Разодетая подобным образом, Хуана приглядывала за слугами своего отца, и должен был появиться очень важный сеньор – вроде этого француза, или же старый добрый друг – вроде господина Сервантеса, чтобы она снизошла до него и самолично, своими белыми ручками, обслужила гостя. Да и то считая при этом, что именно она оказывает честь тем, кого обслуживает... и быть может, красавица была права.
Понятно, что, зная все эти обстоятельства, Сервантес был чрезвычайно изумлен, когда обнаружил, что сие подобие маленькой королевы бодрствует, ожидая их, причем бодрствует в одиночестве, не позвав себе в напарницы кого-либо из служанок. Впрочем, Сервантес был слишком занят своими мыслями, чтобы придавать значение таким пустяковым подробностям.
Хуана посторонилась, впуская ночных посетителей, и хотя она казалась чем-то сильно расстроенной и обеспокоенной, она ответила на улыбку Эль Чико радостной улыбкой и приветливо, дружески протянула ему руку с тем видом властительницы, который она всегда невольно принимала с ним.
Этого оказалось достаточно, чтобы на щеки маленького человечка вернулась толика того румянца, что так внезапно исчез при виде молодой девушки. Этого оказалось достаточно, чтобы его взгляд зажегся восторгом, который он и не пытался скрывать, уверенный, что у его спутников слишком много своих забот, чтобы еще наблюдать за ним.

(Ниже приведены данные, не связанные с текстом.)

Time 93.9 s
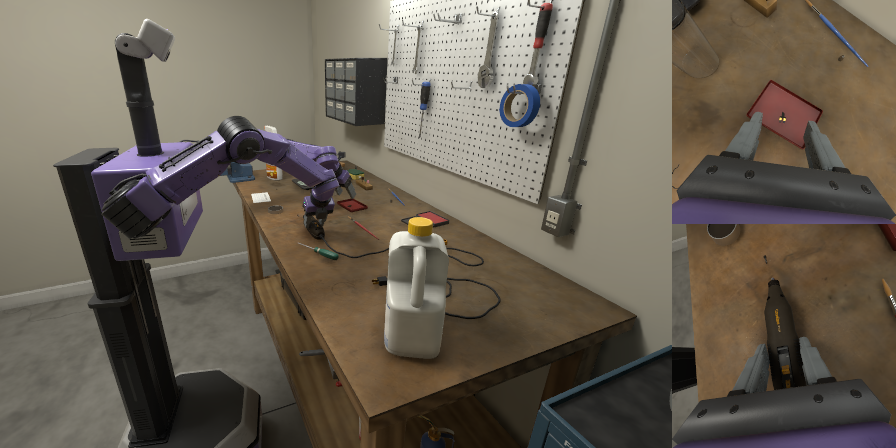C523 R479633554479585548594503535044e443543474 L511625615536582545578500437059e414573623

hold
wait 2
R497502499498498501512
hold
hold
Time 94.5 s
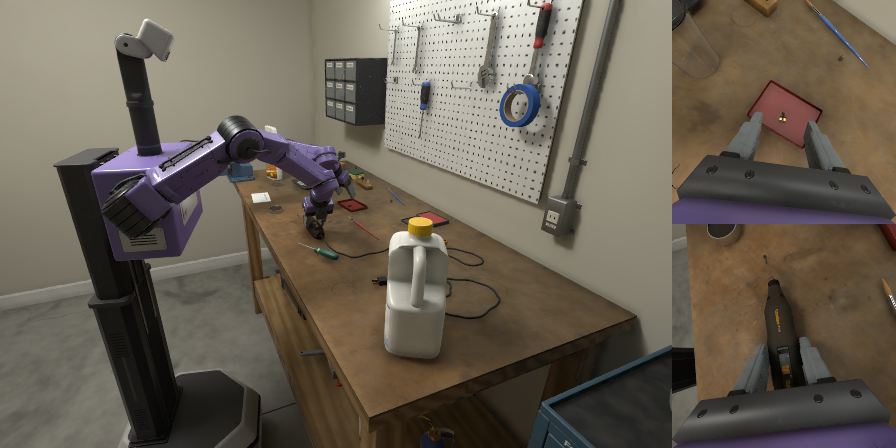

Когда Сервантес, шедший последним, вошел во внутренний дворик, Хуана, прежде чем затворить дверь, после секундного замешательства вновь выглянула наружу, вглядываясь в ясную, полную миллиардов звездных огоньков ночь: это было едва ли не единственное освещение, которое святая инквизиция позволяла своим подданным – сама же она, как известно, любила освещать испанские ночи кострами аутодафе.
Странное дело – малышка Хуана казалась взволнованной.
Можно было подумать, что она кого-то ждет, что она очень беспокоится и огорчена тем, что не видит этого человека. Уверившись в отсутствии пятого посетителя, Хуана испустила тяжкий вздох, удивительно похожий на всхлипывание, медленно задвинула засовы и провела всех пришедших на кухню, расположенную в самой глубине дома; благодаря этому последнему обстоятельству там можно было зажечь свечи, не опасаясь кары за нарушение полицейских указов, запрещавших зажигать в доме свет после вечерней зори.